PTSD can happen when you (or someone you are close to) experiences a highly upsetting event. You may feel haunted by the intense fear, helplessness, or horror you or someone else felt during the event.

Events that can cause PTSD include:

  • Being in war or combat

  • Experiencing or witnessing rape and violence

  • Natural disasters (such as a hurricane)

  • Serious car crashes

About 9 out of 10 people will have PTSD sometime in their lifetime. Children can also have PTSD.

What are the symptoms of PTSD?

PTSD has several types of symptoms:

  • Intrusion symptoms

  • Avoiding anything that reminds you of the event

  • Negative thinking or mood

  • Changes in alertness

Intrusion symptoms include:

  • Repeated, unwanted memories of the event that keep coming back

  • Nightmares of the event

  • Flashbacks (reliving your memory of the event as though it's currently happening)

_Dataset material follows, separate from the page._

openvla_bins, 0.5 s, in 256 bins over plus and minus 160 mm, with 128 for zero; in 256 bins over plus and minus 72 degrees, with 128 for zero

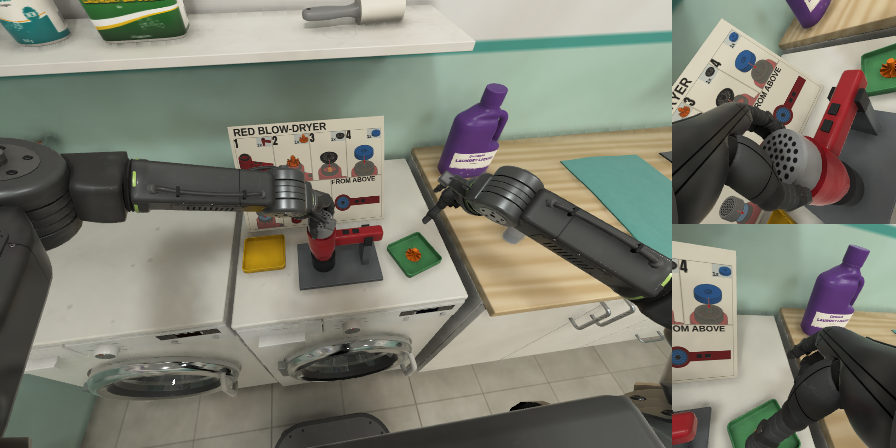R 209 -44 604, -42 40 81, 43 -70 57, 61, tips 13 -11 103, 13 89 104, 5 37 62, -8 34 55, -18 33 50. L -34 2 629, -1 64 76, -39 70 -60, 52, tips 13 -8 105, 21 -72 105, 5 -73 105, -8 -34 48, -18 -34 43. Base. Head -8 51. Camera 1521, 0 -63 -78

  • Strong emotional or physical distress when something reminds you of the event (such as getting in a boat after a near-drowning accident)

Symptoms of negative thinking include:

  • Not being able to remember important parts of the event (dissociative amnesia)

  • Feeling emotionally numb or disconnected from other people

  • Depression—feeling tired and sad most of the time, or having a hard time sleeping or paying attention

  • Less interest in activities you used to like

  • Feelings of guilt about the event

  • Feeling only negative emotions (such as fear, anger, or shame)

Symptoms of a change in alertness and reactions include:

  • Hard time falling asleep or paying attention

  • Easily scared or constantly watching out for danger

  • Giving little thought to putting yourself in a dangerous situation

  • Angry outbursts

How can doctors tell if I have PTSD?

Doctors look for a connection between your symptoms and any highly upsetting events you or your loved ones have experienced. They ask how it stops you from doing daily activities.

How do doctors treat PTSD?

Treatment includes:

  • Exposure therapy, when your therapist has you imagine being in situations that remind you of a highly upsetting event or remember the event—for example, therapists may have you imagine being in the park where you were attacked and talk you through the event you're imagining so that you feel safe and calm (over time, this helps many people feel better)

  • Antidepressant medicine, especially selective serotonin reuptake inhibitors (SSRIs)

  • Medicine that can help you not have nightmares

Long-term PTSD may not go away but often gets better over time even without treatment. However, for some people, PTSD severely affects daily living, and they continue to need treatment.